Maybe Sam Raimi is softening in the autumn of his life. While there are signs of his youthful exuberance in the cartoonish violence, he occasionally backs away from moments that would’ve made Send Help unforgettable for its sheer ballsiness. Fans of Hard Candy (2005) may guess what I’m alluding to; perhaps the ’80s Raimi would’ve dared to go there instead of chickening out to keep a character redeemable.
McAdams is the standout here, and it’s a reminder of how good she is after a long time away from headlining a major film. She clearly bonded with Raimi during Multiverse of Madness, and while it’s impossible to believe Linda is a woman everyone would ignore, she turns in a performance that works because there’s always a hint that her character isn’t entirely sane — or is at least easily driven to awful decisions by years of repressed resentment.

O’Brien captures the grim horrors of an egotistical, chauvinist boss: the privileged son using a business he didn’t build to elevate his male friends. While Bradley is written broadly at times (yes, he has a golf putting machine in his office), O’Brien finds nuances in the material and mines comedy with some facial tics and expressions along the way. By the midway point, he miraculously becomes a plausible romantic partner whose change of heart feels earned. The film relies on his chemistry and rapport with McAdams to work, and on that front, it’s a definite success.
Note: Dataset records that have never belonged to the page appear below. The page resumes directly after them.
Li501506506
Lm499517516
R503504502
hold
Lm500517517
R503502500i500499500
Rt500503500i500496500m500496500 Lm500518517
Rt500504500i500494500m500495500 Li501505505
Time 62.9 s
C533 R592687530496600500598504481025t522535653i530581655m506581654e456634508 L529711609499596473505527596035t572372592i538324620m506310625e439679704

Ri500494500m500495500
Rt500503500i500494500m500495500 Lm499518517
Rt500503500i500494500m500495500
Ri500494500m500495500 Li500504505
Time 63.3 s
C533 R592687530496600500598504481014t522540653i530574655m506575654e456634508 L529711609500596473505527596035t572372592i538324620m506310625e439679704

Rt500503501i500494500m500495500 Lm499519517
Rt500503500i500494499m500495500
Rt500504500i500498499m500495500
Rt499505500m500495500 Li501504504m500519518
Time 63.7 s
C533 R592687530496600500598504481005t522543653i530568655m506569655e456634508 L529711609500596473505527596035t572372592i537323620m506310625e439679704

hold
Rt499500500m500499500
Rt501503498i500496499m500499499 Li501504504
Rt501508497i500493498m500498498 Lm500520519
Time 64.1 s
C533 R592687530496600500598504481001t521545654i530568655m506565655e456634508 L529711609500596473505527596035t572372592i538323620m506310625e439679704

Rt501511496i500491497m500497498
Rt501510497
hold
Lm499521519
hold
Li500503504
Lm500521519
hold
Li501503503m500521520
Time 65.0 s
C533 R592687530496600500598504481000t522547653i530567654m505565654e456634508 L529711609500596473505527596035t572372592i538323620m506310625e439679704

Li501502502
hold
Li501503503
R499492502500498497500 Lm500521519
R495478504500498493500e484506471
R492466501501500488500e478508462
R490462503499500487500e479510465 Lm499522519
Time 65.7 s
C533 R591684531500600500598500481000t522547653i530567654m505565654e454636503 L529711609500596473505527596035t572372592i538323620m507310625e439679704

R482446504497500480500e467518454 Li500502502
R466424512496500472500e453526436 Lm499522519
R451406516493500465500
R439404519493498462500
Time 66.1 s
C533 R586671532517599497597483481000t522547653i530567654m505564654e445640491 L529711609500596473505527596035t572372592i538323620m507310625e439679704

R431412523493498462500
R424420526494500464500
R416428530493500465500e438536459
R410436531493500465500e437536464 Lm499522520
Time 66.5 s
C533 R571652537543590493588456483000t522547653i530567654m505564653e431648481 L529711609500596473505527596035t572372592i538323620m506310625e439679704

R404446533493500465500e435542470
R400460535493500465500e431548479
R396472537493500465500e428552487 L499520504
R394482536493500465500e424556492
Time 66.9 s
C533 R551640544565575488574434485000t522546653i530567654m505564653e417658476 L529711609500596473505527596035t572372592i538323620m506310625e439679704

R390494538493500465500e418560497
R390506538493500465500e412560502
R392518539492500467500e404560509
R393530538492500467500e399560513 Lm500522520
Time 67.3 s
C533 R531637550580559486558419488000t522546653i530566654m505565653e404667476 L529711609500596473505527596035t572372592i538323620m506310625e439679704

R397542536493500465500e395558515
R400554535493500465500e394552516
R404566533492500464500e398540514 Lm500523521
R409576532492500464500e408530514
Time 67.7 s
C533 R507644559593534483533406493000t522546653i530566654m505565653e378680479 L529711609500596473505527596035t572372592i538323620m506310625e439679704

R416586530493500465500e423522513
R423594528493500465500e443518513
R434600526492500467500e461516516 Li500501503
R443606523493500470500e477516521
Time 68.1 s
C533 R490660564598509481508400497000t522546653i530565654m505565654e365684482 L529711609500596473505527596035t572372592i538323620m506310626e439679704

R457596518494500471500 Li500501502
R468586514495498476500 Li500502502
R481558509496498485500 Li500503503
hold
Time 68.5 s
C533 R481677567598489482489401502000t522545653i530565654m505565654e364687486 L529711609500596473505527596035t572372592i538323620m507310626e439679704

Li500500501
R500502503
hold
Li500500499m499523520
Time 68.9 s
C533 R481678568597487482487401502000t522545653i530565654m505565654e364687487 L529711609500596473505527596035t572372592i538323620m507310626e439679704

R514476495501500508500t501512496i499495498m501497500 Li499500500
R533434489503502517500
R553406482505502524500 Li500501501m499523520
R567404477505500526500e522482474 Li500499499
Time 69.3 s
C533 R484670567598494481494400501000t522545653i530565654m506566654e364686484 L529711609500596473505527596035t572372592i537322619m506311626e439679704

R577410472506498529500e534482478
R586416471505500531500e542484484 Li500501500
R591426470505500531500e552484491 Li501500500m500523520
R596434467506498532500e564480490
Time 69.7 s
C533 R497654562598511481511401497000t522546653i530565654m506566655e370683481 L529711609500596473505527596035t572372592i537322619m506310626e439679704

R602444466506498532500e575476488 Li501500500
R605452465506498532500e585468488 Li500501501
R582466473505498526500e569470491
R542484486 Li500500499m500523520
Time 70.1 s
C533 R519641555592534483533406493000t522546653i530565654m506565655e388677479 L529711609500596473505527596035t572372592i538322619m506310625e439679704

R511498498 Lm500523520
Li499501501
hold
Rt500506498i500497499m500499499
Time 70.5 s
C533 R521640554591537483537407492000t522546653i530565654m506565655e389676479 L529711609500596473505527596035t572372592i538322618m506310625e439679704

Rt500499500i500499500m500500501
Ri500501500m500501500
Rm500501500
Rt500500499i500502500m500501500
Overall, Send Help isn’t top-tier Sam Raimi, but for a horror film devoid of supernatural elements — save for a few dream sequences that provide an excuse for zombies — he does a fine job of telling a story more focused on character and situation than usual. It perhaps lacks courage at certain moments, and the conclusion won’t work for everyone (though I enjoyed it), but it’s a focused and genuinely funny experience that’s a definite crowd-pleaser.
USA | 2026 | 113 MINUTES | 2.39:1 | COLOUR | ENGLISH


director: Sam Raimi.
writers: Damian Shannon & Mark Swift.
starring: Rachel McAdams, Dylan O’Brien, Edyll Ismail, Xavier Samuel, Chris Pang & Dennis Haysbert.